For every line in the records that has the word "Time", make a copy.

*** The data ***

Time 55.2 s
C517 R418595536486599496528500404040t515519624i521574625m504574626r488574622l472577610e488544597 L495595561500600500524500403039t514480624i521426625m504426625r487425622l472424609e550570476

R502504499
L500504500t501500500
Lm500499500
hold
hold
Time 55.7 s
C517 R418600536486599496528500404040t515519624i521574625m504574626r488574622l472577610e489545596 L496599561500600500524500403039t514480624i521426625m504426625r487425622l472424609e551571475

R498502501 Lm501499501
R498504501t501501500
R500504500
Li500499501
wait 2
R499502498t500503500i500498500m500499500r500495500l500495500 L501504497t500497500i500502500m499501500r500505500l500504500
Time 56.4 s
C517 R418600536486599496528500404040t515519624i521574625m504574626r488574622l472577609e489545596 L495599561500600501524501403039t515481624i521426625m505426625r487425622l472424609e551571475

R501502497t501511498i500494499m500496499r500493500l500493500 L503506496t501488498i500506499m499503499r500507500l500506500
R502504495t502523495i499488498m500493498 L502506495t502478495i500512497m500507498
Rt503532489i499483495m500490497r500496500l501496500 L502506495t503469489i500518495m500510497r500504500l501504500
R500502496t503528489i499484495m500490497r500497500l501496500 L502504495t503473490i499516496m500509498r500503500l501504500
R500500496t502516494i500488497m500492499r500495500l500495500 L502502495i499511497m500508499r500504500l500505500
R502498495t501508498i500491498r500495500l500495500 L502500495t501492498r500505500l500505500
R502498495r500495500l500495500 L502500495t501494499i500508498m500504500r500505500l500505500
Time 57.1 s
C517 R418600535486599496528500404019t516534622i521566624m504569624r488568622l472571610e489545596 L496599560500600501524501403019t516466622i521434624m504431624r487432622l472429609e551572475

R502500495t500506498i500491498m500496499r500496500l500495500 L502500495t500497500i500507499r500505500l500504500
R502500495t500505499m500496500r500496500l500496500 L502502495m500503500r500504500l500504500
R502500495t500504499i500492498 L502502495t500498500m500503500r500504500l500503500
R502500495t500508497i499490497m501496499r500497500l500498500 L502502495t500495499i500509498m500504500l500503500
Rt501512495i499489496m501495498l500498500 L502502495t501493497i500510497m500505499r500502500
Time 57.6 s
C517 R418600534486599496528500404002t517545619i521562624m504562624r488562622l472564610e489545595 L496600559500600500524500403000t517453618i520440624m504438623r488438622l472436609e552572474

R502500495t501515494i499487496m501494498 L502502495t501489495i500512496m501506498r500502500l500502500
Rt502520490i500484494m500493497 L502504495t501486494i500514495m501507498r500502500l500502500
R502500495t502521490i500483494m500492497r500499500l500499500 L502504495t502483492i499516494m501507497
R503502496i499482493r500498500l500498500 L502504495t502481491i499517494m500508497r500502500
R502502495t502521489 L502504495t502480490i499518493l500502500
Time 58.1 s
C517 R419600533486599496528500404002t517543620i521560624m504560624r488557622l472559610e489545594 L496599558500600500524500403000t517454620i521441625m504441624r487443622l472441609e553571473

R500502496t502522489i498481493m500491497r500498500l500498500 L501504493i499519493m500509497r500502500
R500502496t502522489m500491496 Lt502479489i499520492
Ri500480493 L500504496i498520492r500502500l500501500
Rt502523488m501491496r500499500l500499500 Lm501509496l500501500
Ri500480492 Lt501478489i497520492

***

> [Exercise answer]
Time 55.2 s
Time 55.7 s
Time 56.4 s
Time 57.1 s
Time 57.6 s
Time 58.1 s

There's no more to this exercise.